Malachite doesn’t occur in wonderful prismatic transparent crystals like most minerals. Its crystals are tiny, acicular or needle-like crystals clustered so tightly the mineral is found mainly as a solid banded pattern.
Malachite’s most redeeming feature is its green color, which varies from light green to almost black. When solid, It can take a high polish and is held in such high regard it is found in some of the many gorgeous works of art and royal homes. A case in point is the championship cup awarded to Team USA, winners of the Women’s World Cup soccer tournament. Take a close look at that impressive trophy.
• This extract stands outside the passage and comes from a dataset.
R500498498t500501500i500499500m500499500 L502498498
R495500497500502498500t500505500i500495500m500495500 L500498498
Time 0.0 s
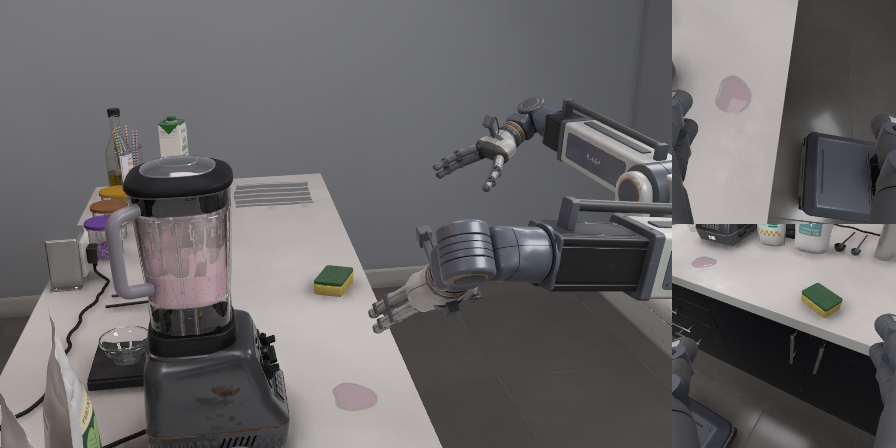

The base is made of, you guessed it, malachite!
Mining Malachite
At major shows and in museums, I’m sure you have admired the superb gem boxes, a fine lapidary art form designed by my friend Nicoli Medvedev. His creations are featured in many major museums and personal art collections.
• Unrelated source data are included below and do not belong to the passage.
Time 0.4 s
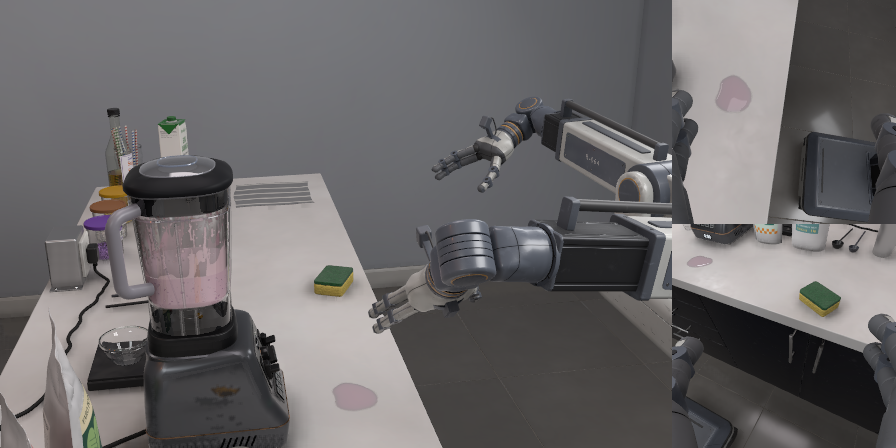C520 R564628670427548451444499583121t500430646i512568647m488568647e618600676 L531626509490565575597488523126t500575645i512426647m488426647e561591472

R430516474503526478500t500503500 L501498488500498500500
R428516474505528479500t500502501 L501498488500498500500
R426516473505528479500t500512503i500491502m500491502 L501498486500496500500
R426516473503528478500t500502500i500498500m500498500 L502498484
The reason malachite has not been used more in works of art and in the decorative arts is its lack of availability. Our copper mines only produce limited amounts of malachite as a secondary mineral. Malachite simply was not found in overwhelming amounts, so access to this gorgeous mineral showing wonderful curving bands of varying green colors was severely limited.
Ural Mountain Mines
That changed dramatically in the 1800s, when a copper mine near Nizhny Tagil, within the Ural Mountains region, began producing lovely banded green malachite in huge (more or less) solid masses. Some of these pieces weighed several tons.
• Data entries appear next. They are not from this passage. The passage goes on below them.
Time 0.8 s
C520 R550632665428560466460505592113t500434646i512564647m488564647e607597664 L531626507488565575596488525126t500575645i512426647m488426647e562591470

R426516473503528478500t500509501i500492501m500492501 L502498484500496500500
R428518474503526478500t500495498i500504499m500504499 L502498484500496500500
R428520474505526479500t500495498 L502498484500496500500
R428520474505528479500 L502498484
Russian royalty took full advantage of this amazing find, and the Russian art lapidary industry created significant quantities of amazing art objects using malachite. Now known as Russian malachite mosaic, gorgeous creations of malachite are displayed all over the world. Two of the most popular destinations are the malachite rooms in Saint Petersburg’s Hermitage Museum and the Castillo do Chapultepec in Mexico City.
Both rooms are done with Russian malachite. Add to that the hundreds of vases and art objects created with Russian malachite on display in dozens of mansions and official residences, including in Washington, D.C, all these beautiful green art objects are made of Russian malachite.
Plenty of Malachite
Such a remarkable use of malachite could only happen when mined in huge pieces in nearly limitless quantities. Now it has happened again. The vast Copper Basin of Central Africa that runs from Zambia to the Democratic Republic of the Congo is literally disgorging tons and tons of this gorgeous copper mineral. There are dozens of mines producing copper minerals today, much of it malachite. Go to any mineral show and you’ll see someone selling malachite in quantity. This has never happened in the nine-plus decades I’ve been alive. There is no question these really are the halcyon days of malachite when artists and collectors can take full advantage of the quantity and variety of malachite available.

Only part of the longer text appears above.